Any brand of 'Collectivist' or 'National' or 'Communitarian' Philosophy where individual civil rights are seriously suppressed and/or marginalized is not a 'democratic-dialectic' philosophy that is paying any serious attention to the 'founding fathers' of The United States of America (Tom Paine, Thomas Jefferson...) and/or their French and English Enlightenment brethrin (Locke, Smith, Hume, Diderot, Voltaire, Montesque, etc.)

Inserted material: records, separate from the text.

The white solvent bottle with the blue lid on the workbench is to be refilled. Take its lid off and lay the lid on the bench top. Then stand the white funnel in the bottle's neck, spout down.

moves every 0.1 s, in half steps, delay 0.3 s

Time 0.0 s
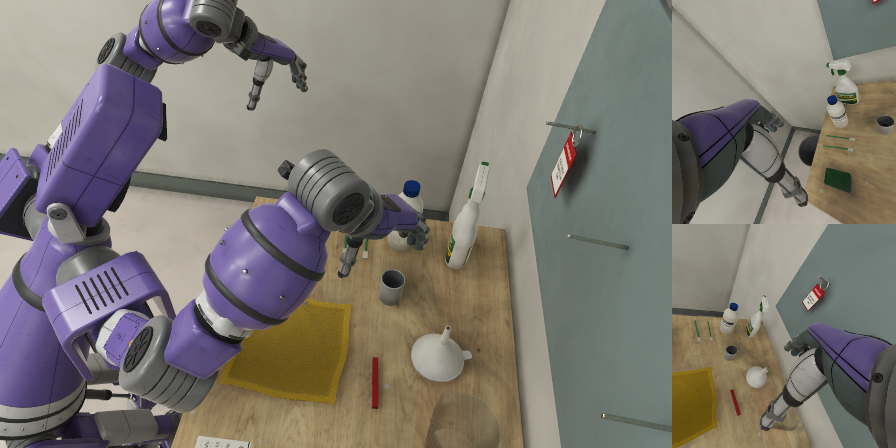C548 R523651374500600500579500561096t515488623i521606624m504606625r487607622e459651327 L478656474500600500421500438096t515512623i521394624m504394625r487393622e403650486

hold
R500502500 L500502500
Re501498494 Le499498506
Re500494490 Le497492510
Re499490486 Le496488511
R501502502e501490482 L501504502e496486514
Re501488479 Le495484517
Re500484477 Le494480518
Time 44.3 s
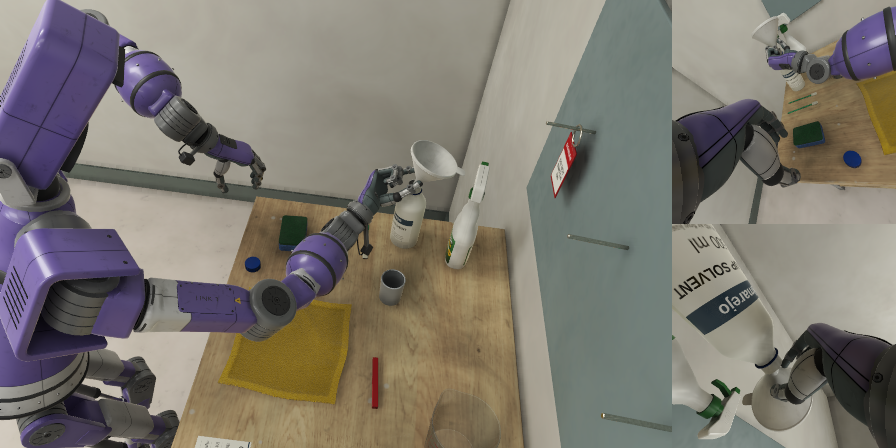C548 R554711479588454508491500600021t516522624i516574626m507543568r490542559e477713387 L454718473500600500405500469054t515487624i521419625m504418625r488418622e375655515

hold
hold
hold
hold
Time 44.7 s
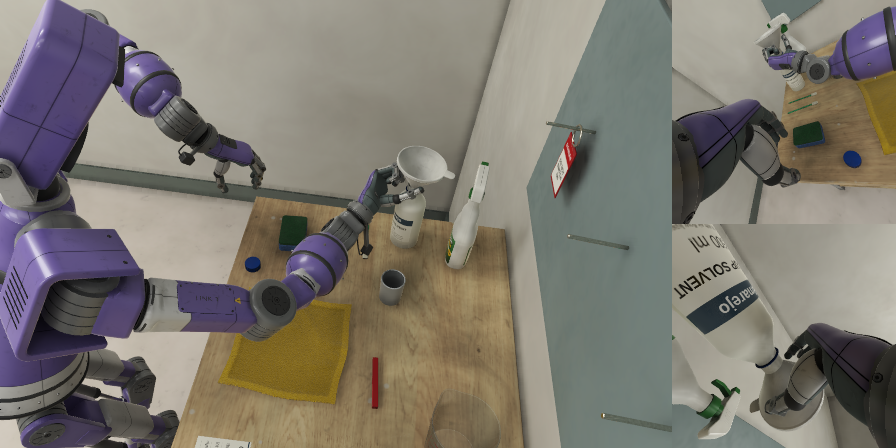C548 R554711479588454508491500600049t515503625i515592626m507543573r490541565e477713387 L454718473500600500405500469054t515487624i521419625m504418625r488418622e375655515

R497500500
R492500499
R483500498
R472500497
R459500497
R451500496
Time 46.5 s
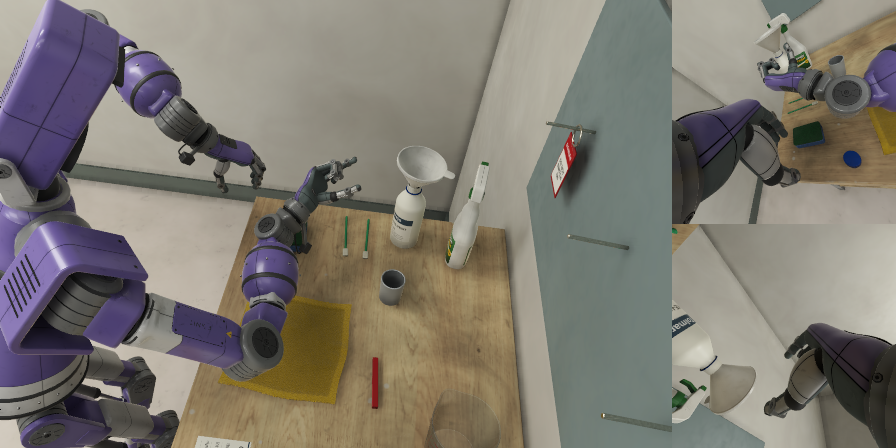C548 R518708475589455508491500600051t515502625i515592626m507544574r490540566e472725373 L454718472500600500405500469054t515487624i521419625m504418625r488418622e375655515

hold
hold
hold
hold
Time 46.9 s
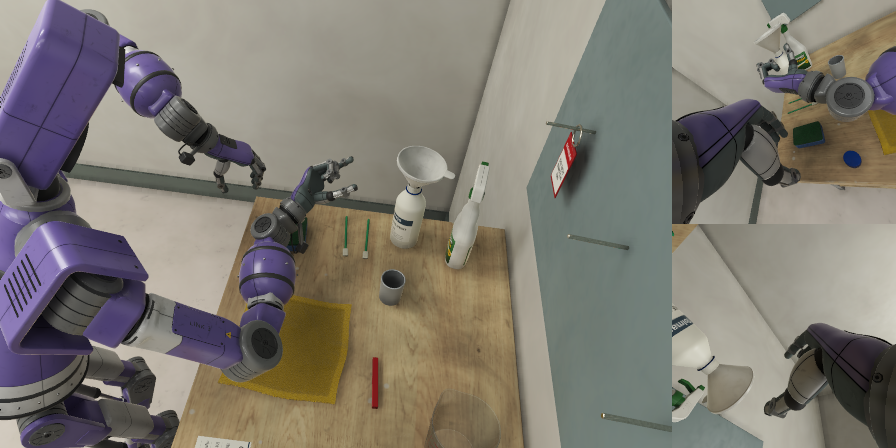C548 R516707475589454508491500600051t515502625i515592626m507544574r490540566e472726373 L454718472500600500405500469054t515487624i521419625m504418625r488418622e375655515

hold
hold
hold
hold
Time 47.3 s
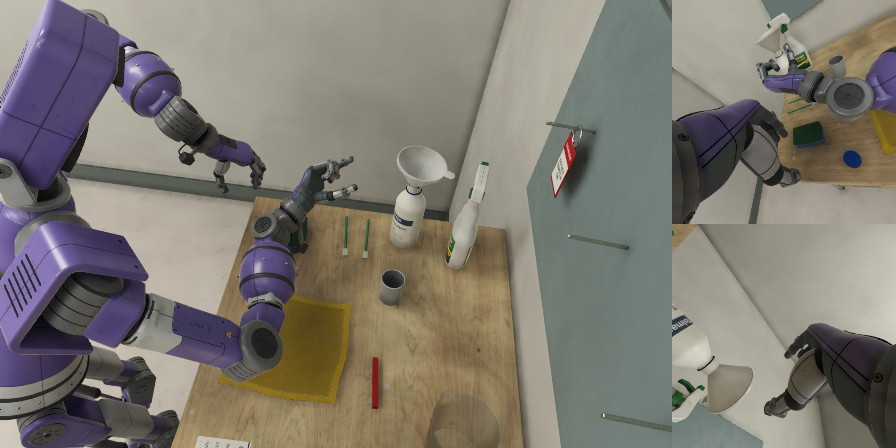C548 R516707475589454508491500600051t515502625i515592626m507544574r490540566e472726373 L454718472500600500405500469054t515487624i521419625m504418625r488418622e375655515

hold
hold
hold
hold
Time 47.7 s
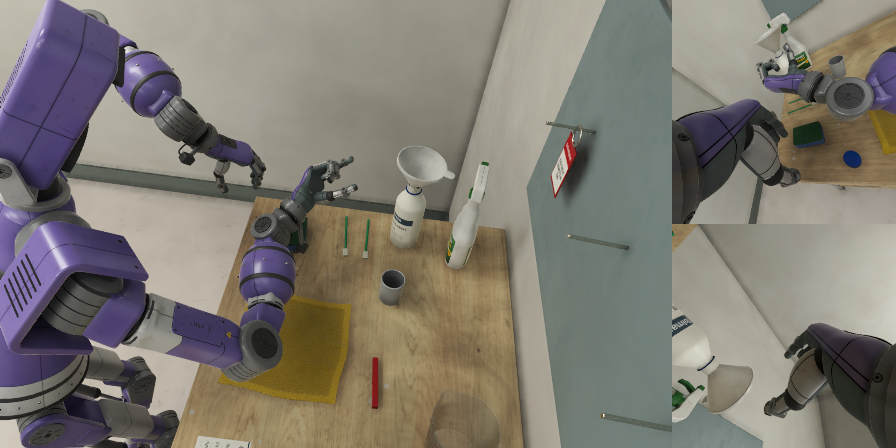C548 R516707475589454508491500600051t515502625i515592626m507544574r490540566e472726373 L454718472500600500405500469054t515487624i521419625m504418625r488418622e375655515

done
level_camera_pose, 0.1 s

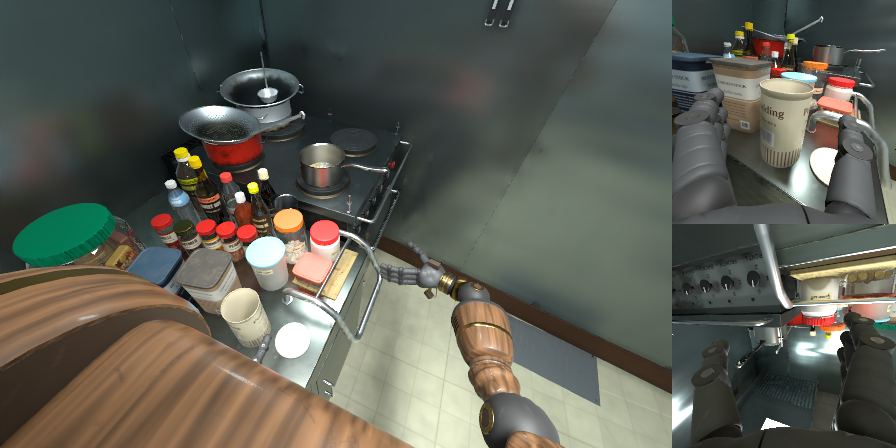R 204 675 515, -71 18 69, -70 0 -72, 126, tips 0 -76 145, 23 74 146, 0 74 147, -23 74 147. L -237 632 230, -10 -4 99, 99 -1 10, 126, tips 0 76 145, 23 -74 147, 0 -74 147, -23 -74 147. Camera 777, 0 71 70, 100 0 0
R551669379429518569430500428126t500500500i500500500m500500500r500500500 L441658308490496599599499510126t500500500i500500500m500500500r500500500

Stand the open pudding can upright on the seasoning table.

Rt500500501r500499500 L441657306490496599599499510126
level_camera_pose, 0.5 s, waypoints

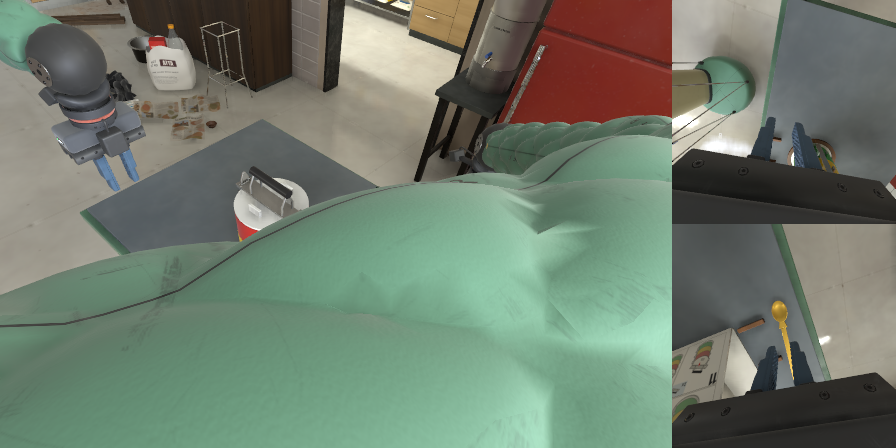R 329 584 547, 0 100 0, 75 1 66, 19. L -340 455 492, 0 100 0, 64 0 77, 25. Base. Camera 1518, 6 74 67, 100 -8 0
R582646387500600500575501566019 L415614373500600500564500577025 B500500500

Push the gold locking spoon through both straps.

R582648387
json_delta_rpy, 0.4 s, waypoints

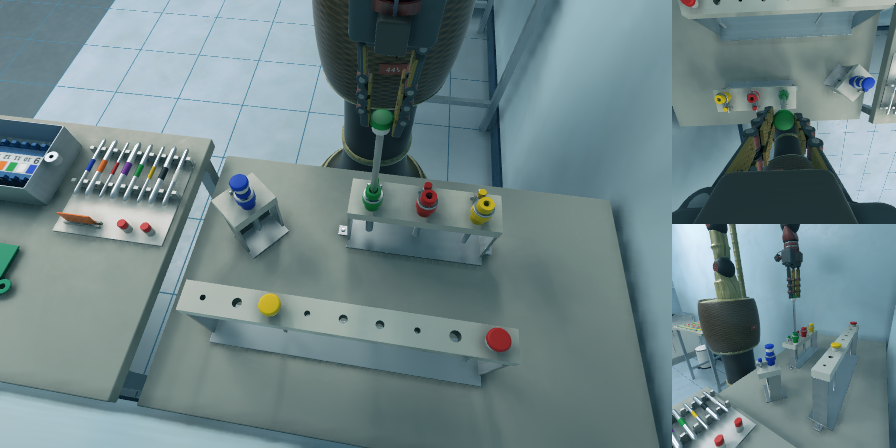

Regarding the essential importance of the Enlightenment philosophers and particularly the founders of The American Constitution, I fully agree with the Anti-Communitarians -- it is just that I shake my head every time that they take these massive negative generalizations and then villify Hegel as 'the ultimate architect of everthing that is bad in the world today' -- the ultimate bad philosopher behind a hundred thousand manipulating and contriving politicians today who supposedly all have the same ultimate goal which is the ultimate 'Hegelian goal' of 'Communitarianism'. Or so this is what they keep seeming to argue over and over again, ad nauseum in ttheir blogsite/website.
And they say they are 'living outside of the dialectic'.
As long as they are 'engaged with other people and philosophers who disagree with them, the Anti-Communitarians are living fully inside the dialectic -- not outside of it like a group of hermits who have no contact with the outside world. If they want to live 'outside of the dialectic', then they should give up their website/blogsite which of course they would not want to do anymore than I would -- thus, whether you like it or not, Ms. Raapani, you are 'dialectically engaged' (if not enraged) with me as we each espouse our particular differences in philosophy and opinion.
Please read Ms. Raapana yourself as she gets revved up on one of her passionate 'anti-Hegelian' rhetorical speeches...and tell me if she isn't taking a whole host of what might be considered very real, legitimate problems in the political and social world today -- and then 'hanging Hegel in effagy as if he is the ultimate Anti-Christ of all of these different bad things that are happening in the world today' (that I equate with unbalanced, unbridled human narcissism out of control).
According to Spencer and/or Marx (Introducing Hegel, pg. 110), Hegel himself in 'The Philosophy of Right' describes the social consequences of the unfettered pursuit of private self-interest. Self-interest, exploitation, industrialization, and the division of labour all contribute to the alienation of modern society -- its individualist social fragmentation. (Now that could be Marx talking more than Hegel. I will have to get a hold of a copy of 'The Philosophy of Right' to check to see how much of these classic Marxian ideas Marx was getting from Hegel as opposed to from other sources and/or his own interpretation and evaluation process.)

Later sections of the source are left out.